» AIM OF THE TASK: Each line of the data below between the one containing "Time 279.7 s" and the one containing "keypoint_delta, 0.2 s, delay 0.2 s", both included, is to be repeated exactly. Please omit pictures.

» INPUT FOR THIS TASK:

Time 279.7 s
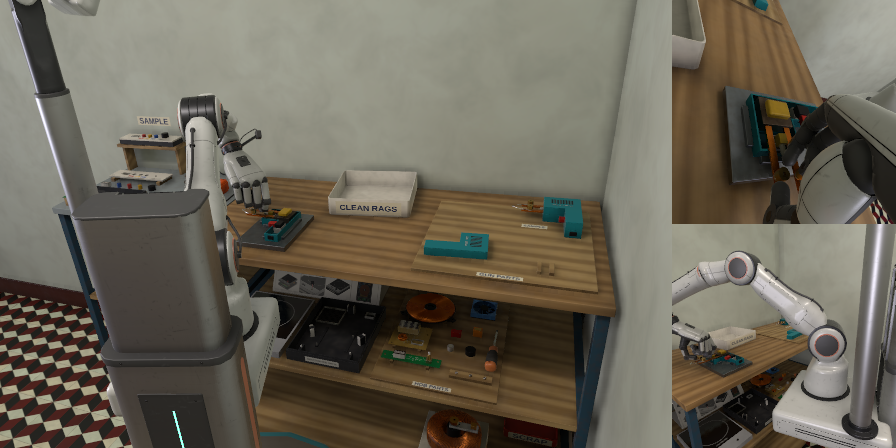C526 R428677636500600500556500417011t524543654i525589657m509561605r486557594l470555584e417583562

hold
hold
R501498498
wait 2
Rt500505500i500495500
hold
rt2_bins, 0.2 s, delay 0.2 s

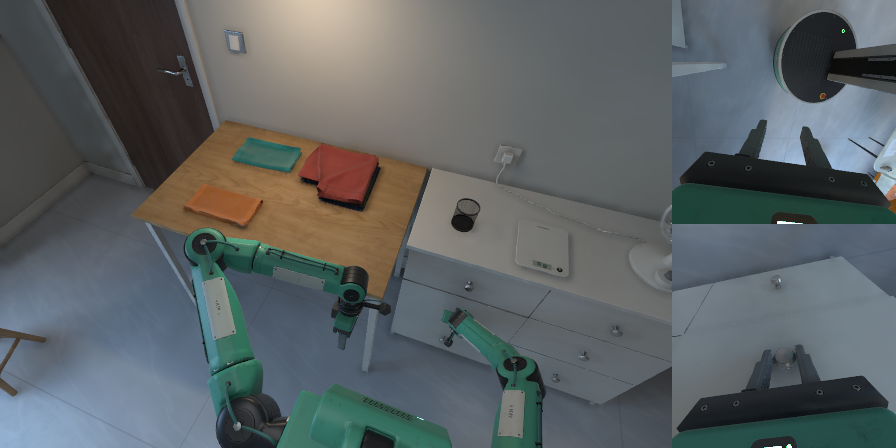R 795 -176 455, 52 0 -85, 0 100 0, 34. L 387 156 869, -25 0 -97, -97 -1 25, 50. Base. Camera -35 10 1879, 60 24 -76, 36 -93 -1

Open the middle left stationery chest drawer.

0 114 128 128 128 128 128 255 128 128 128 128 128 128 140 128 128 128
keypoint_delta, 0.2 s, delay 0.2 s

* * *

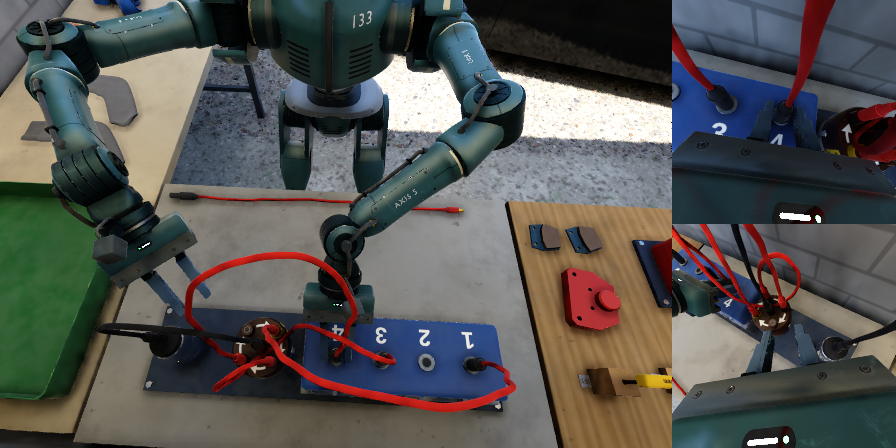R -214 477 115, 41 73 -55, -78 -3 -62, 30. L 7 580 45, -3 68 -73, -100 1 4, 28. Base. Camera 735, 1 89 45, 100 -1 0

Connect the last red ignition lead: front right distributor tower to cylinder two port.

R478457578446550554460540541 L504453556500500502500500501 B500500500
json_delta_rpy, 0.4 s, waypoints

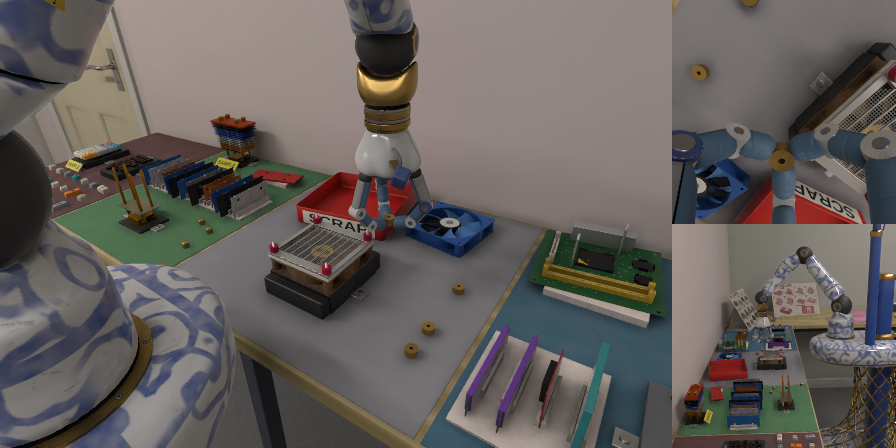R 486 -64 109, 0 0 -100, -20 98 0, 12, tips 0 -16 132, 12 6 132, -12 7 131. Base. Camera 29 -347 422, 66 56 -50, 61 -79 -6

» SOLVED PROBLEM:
Time 279.7 s
C526 R428677636500600500556500417011t524543654i525589657m509561605r486557594l470555584e417583562

hold
hold
R501498498
wait 2
Rt500505500i500495500
hold
rt2_bins, 0.2 s, delay 0.2 s

R 795 -176 455, 52 0 -85, 0 100 0, 34. L 387 156 869, -25 0 -97, -97 -1 25, 50. Base. Camera -35 10 1879, 60 24 -76, 36 -93 -1

Open the middle left stationery chest drawer.

0 114 128 128 128 128 128 255 128 128 128 128 128 128 140 128 128 128
keypoint_delta, 0.2 s, delay 0.2 s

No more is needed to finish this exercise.